Finding 4: Layer Selection Matters More Than Magnitude
The paper’s analysis of where to apply steering reveals that the choice of layer is more critical than the steering magnitude. Across all models, mid-to-late layers (roughly 60-80% through the network depth) are the most effective injection points. Early layers have minimal effect on safety behaviour, while very late layers tend to disrupt output coherence without proportionally increasing harmful content.
This finding has practical implications: defenders could focus monitoring efforts on mid-to-late layer activations to detect steering attacks, and attack methods can be more efficient by targeting these layers specifically.

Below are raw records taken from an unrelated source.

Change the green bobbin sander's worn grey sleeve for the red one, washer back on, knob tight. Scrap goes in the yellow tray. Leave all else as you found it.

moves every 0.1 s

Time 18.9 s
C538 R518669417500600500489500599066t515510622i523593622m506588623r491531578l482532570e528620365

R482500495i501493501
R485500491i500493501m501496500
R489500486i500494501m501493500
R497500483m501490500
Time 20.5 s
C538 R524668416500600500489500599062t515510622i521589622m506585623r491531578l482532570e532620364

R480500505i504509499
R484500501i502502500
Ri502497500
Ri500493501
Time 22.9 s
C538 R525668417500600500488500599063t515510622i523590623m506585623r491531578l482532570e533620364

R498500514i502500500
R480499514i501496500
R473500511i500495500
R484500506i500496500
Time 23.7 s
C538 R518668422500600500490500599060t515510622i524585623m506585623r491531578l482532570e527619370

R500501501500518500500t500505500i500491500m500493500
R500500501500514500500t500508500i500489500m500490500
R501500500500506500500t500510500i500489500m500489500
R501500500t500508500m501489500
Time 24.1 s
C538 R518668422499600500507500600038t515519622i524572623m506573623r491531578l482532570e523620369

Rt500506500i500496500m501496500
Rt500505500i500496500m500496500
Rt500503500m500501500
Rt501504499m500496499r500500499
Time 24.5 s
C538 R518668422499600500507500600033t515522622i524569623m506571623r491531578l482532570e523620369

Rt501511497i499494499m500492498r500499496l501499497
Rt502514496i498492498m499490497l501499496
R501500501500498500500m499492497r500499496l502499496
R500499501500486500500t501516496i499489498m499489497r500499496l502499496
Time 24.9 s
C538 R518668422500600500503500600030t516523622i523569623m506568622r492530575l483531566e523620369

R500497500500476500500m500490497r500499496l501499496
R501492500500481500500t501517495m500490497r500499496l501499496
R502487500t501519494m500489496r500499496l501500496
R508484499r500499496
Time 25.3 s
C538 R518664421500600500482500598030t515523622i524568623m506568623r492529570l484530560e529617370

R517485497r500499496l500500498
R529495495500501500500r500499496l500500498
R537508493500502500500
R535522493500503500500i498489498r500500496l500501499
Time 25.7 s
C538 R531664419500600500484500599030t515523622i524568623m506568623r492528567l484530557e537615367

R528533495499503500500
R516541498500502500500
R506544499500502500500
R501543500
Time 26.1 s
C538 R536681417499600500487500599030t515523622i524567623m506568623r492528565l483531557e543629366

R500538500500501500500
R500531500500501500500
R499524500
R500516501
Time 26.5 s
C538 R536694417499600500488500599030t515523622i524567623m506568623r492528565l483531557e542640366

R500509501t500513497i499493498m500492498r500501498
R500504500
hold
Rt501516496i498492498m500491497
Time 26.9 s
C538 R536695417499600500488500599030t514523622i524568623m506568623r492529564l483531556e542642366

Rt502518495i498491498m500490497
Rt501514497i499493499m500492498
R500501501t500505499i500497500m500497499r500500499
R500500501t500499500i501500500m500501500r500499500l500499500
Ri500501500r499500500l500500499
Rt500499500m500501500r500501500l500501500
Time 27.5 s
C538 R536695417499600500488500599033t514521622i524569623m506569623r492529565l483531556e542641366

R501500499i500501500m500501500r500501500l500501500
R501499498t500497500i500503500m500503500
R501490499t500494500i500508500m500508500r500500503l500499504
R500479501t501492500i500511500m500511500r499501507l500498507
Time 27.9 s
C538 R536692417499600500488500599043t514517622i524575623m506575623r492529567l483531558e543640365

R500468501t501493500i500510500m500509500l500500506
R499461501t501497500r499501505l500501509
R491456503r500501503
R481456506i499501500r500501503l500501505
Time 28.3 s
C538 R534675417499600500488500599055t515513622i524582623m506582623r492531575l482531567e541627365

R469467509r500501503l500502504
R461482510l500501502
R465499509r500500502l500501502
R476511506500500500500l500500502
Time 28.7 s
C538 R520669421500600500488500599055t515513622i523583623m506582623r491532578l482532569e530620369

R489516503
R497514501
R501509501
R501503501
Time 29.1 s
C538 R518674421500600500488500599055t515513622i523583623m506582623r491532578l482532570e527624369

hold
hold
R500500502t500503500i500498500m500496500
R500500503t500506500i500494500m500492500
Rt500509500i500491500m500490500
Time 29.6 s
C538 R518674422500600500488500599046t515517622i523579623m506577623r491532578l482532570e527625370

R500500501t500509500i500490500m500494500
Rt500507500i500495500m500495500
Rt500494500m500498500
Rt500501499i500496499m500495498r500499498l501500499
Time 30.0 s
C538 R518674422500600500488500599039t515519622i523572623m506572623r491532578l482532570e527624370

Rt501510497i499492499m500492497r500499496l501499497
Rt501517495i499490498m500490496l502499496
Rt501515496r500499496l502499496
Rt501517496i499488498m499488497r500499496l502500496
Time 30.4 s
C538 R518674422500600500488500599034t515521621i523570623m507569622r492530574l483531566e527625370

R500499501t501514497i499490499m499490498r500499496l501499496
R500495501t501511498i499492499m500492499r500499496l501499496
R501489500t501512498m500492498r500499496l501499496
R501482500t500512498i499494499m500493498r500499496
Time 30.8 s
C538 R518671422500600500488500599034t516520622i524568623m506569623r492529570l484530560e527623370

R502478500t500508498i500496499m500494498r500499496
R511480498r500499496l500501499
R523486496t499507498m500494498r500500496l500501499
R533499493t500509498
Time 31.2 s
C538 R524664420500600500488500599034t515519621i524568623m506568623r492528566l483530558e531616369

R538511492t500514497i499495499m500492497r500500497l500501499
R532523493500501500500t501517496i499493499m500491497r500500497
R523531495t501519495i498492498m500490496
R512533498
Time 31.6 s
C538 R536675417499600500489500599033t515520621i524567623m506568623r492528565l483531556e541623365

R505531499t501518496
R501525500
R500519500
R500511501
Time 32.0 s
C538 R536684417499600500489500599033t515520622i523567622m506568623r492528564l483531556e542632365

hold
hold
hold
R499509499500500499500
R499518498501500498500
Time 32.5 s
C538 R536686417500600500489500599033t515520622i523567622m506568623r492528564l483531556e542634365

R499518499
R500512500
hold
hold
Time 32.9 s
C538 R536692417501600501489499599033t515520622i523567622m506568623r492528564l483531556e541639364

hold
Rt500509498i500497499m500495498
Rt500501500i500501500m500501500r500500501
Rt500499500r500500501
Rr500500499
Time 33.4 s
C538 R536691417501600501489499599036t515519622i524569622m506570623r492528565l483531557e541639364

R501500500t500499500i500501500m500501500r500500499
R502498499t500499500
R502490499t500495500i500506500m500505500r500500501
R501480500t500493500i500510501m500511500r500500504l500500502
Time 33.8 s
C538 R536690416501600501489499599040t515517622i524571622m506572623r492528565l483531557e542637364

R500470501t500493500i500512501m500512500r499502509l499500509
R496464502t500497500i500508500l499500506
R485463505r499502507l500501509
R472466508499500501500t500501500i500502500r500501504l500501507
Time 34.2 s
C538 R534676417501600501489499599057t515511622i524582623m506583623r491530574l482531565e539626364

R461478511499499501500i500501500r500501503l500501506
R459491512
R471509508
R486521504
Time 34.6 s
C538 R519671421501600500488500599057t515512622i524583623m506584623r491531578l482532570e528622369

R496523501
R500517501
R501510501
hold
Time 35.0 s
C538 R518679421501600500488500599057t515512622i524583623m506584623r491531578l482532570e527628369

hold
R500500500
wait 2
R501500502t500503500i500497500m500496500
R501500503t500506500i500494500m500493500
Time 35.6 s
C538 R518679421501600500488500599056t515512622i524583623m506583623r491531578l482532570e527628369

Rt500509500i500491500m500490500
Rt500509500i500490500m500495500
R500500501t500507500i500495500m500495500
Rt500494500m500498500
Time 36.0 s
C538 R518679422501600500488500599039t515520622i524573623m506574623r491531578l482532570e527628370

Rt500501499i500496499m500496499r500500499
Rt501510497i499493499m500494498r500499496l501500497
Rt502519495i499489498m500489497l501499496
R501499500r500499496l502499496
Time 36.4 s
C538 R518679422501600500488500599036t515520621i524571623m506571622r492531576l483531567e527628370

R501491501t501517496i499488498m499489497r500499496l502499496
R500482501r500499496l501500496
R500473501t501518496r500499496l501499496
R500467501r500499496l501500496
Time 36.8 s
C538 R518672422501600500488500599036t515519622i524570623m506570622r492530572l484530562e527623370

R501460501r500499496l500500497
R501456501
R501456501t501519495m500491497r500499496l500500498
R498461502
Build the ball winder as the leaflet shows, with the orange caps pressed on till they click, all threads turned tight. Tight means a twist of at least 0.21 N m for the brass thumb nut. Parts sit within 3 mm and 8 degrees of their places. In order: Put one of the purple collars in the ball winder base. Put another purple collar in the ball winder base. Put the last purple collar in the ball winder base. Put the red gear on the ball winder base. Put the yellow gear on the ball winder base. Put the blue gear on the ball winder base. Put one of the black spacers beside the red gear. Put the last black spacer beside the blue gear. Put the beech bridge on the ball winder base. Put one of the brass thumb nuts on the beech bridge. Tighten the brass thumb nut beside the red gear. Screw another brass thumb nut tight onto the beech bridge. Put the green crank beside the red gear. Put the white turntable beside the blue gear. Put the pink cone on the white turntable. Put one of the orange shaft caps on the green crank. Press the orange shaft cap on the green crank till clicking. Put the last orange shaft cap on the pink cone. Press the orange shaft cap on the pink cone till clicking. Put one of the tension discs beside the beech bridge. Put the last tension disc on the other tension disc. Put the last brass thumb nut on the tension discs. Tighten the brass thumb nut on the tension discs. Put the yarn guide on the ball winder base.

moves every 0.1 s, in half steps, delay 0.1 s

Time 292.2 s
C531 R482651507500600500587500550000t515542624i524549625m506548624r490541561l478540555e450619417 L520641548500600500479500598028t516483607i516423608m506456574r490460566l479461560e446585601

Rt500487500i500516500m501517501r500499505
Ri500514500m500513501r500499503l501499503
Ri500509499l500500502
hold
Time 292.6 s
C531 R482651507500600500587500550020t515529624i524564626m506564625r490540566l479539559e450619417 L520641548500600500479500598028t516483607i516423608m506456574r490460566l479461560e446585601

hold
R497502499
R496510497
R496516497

Finding 5: Defensive Steering Can Enhance Safety—but with Trade-offs
On the defensive side, the benchmark evaluates whether adding “safe directions” (negative of the harmful direction) can reinforce model safety. The results show:
- Defensive steering can reduce ASR under adversarial prompting by 30-50%, providing a meaningful additional safety layer.
- However, excessive defensive steering causes over-refusal: the model becomes unwilling to answer benign prompts that are tangentially related to safety-critical topics (e.g., refusing to discuss medical procedures because they relate to “harm”).
- The optimal defensive steering magnitude is model-specific and requires careful calibration.
Finding 6: Current Defenses Are Insufficient
The paper evaluates several existing defense strategies against steering attacks:
- Activation monitoring (detecting anomalous activations): Effective against large-magnitude steering but easily evaded by lower-magnitude, multi-vector steering.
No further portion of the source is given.